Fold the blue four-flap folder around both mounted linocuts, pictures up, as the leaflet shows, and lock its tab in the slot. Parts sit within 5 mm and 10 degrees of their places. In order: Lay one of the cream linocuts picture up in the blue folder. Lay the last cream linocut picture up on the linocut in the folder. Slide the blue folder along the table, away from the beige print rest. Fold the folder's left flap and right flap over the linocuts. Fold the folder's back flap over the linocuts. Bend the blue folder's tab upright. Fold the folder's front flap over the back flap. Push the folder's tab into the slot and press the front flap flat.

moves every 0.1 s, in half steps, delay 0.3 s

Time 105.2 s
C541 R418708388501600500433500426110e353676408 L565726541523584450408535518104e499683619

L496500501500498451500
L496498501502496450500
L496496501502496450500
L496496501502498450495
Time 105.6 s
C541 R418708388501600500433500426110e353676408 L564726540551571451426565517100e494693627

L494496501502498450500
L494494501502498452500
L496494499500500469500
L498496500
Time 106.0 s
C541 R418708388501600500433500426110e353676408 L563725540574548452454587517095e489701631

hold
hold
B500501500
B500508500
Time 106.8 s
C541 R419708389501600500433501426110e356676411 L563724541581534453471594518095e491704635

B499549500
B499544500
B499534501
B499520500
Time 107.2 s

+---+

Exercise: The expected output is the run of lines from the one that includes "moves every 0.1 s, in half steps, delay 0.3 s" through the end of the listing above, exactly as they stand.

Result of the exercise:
moves every 0.1 s, in half steps, delay 0.3 s

Time 105.2 s
C541 R418708388501600500433500426110e353676408 L565726541523584450408535518104e499683619

L496500501500498451500
L496498501502496450500
L496496501502496450500
L496496501502498450495
Time 105.6 s
C541 R418708388501600500433500426110e353676408 L564726540551571451426565517100e494693627

L494496501502498450500
L494494501502498452500
L496494499500500469500
L498496500
Time 106.0 s
C541 R418708388501600500433500426110e353676408 L563725540574548452454587517095e489701631

hold
hold
B500501500
B500508500
Time 106.8 s
C541 R419708389501600500433501426110e356676411 L563724541581534453471594518095e491704635

B499549500
B499544500
B499534501
B499520500
Time 107.2 s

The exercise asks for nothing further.